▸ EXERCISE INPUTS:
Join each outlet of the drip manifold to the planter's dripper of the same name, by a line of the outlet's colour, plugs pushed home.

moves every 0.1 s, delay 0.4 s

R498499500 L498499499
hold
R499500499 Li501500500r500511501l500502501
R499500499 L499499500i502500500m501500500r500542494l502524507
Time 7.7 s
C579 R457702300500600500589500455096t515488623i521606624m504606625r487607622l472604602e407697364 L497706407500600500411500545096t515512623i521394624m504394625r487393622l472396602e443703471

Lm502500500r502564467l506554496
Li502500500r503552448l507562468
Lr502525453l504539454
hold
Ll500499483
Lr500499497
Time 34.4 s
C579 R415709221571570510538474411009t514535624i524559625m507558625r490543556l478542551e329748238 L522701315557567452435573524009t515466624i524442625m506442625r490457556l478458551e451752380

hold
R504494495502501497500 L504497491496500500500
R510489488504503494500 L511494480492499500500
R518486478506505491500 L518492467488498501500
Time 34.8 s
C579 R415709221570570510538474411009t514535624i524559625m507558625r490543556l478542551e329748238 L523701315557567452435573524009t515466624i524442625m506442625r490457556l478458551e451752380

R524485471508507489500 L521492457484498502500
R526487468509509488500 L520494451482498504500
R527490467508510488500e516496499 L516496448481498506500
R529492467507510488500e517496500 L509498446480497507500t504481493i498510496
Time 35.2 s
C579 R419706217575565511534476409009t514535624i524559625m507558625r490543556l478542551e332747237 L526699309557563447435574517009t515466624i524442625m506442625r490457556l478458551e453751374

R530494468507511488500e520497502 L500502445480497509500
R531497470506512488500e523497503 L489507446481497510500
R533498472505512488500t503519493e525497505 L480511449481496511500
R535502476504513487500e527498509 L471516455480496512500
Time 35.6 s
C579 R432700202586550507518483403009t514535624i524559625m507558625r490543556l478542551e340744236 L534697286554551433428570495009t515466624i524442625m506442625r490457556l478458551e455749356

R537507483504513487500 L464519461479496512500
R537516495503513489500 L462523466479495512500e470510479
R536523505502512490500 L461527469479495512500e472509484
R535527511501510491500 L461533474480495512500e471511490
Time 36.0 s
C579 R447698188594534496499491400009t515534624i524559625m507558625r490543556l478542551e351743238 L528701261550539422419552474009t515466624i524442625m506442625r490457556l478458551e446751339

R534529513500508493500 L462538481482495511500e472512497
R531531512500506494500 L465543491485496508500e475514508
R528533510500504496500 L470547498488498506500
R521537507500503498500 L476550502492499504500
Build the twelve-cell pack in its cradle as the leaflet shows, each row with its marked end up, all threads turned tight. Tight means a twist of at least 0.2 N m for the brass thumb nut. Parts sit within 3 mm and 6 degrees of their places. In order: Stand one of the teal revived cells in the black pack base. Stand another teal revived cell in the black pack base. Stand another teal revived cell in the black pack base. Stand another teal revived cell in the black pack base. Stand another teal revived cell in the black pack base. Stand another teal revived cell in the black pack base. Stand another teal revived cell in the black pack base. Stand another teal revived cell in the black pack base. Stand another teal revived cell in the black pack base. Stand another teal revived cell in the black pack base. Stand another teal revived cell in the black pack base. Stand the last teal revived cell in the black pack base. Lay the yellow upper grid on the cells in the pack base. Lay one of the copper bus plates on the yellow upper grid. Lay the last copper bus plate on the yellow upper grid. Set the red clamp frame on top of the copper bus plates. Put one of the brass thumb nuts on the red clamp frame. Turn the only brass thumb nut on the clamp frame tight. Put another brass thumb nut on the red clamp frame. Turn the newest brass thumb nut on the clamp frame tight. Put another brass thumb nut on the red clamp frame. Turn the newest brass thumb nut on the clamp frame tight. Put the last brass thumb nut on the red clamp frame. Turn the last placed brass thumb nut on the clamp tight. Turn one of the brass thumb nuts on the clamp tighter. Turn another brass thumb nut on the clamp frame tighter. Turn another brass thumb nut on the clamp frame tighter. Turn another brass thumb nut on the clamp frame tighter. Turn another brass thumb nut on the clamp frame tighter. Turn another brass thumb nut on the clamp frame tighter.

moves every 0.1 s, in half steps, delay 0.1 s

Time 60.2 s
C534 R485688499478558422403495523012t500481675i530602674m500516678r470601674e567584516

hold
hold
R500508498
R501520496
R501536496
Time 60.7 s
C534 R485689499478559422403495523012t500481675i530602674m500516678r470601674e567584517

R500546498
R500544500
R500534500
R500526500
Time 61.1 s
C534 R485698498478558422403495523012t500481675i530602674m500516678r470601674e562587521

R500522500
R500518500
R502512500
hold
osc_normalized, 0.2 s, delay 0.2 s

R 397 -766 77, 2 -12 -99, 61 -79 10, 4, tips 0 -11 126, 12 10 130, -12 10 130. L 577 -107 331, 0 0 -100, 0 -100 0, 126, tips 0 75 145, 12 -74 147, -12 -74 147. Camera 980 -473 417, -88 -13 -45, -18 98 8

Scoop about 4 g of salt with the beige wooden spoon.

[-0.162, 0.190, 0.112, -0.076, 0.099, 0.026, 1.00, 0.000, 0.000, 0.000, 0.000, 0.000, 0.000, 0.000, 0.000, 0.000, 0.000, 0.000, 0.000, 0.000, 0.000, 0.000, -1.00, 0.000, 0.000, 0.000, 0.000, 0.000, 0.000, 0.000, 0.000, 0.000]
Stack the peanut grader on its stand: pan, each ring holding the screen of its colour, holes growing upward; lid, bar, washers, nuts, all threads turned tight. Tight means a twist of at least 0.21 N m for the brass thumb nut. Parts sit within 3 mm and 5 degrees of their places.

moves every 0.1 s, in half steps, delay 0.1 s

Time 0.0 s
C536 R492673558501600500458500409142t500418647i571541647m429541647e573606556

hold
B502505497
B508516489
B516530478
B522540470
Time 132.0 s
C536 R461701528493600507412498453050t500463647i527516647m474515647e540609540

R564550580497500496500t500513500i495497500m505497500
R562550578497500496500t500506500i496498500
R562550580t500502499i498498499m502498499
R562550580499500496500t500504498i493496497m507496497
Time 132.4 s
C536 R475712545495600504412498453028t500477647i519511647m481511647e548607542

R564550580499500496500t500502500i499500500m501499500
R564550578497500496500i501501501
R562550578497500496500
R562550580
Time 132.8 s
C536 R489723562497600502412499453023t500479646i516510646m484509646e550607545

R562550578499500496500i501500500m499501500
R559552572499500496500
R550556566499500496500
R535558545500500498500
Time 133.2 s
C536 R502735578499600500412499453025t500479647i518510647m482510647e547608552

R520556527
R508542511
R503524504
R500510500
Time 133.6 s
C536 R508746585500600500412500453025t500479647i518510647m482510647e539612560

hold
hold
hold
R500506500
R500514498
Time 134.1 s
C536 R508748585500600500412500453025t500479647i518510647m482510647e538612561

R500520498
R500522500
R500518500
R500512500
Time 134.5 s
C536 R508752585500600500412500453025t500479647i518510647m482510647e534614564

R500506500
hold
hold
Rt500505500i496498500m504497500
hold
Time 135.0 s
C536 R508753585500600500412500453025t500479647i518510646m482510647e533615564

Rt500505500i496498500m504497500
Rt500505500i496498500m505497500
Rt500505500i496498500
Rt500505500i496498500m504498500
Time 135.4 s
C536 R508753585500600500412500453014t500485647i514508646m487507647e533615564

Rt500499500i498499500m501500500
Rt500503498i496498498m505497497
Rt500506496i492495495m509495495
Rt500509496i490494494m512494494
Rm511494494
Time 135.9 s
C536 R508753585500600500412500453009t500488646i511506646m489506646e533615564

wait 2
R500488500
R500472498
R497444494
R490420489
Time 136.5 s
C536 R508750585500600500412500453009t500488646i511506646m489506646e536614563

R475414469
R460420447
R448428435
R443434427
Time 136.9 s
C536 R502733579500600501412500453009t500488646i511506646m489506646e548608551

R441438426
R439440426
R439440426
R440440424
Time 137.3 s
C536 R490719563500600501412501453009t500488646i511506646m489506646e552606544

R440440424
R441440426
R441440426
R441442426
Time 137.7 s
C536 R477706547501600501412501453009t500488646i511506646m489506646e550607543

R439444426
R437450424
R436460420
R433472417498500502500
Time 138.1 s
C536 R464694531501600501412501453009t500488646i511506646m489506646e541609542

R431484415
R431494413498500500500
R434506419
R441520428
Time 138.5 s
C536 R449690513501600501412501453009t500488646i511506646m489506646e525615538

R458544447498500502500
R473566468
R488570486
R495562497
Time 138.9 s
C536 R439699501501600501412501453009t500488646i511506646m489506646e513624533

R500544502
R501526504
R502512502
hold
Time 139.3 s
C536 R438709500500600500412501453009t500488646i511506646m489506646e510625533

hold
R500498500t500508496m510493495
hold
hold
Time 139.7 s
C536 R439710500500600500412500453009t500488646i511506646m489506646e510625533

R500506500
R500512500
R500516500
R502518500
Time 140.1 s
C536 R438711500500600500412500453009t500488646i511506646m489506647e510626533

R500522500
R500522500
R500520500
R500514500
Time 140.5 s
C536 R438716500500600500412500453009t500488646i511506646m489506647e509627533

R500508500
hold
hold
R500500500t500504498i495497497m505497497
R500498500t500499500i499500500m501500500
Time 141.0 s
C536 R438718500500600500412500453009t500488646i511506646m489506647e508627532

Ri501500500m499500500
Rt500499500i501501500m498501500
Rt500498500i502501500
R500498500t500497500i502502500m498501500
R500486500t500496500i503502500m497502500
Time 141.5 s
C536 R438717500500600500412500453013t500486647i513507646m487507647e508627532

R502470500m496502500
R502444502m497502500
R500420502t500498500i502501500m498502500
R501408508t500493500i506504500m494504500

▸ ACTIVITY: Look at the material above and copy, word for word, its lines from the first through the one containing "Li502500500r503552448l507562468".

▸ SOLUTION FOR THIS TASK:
Join each outlet of the drip manifold to the planter's dripper of the same name, by a line of the outlet's colour, plugs pushed home.

moves every 0.1 s, delay 0.4 s

R498499500 L498499499
hold
R499500499 Li501500500r500511501l500502501
R499500499 L499499500i502500500m501500500r500542494l502524507
Time 7.7 s
C579 R457702300500600500589500455096t515488623i521606624m504606625r487607622l472604602e407697364 L497706407500600500411500545096t515512623i521394624m504394625r487393622l472396602e443703471

Lm502500500r502564467l506554496
Li502500500r503552448l507562468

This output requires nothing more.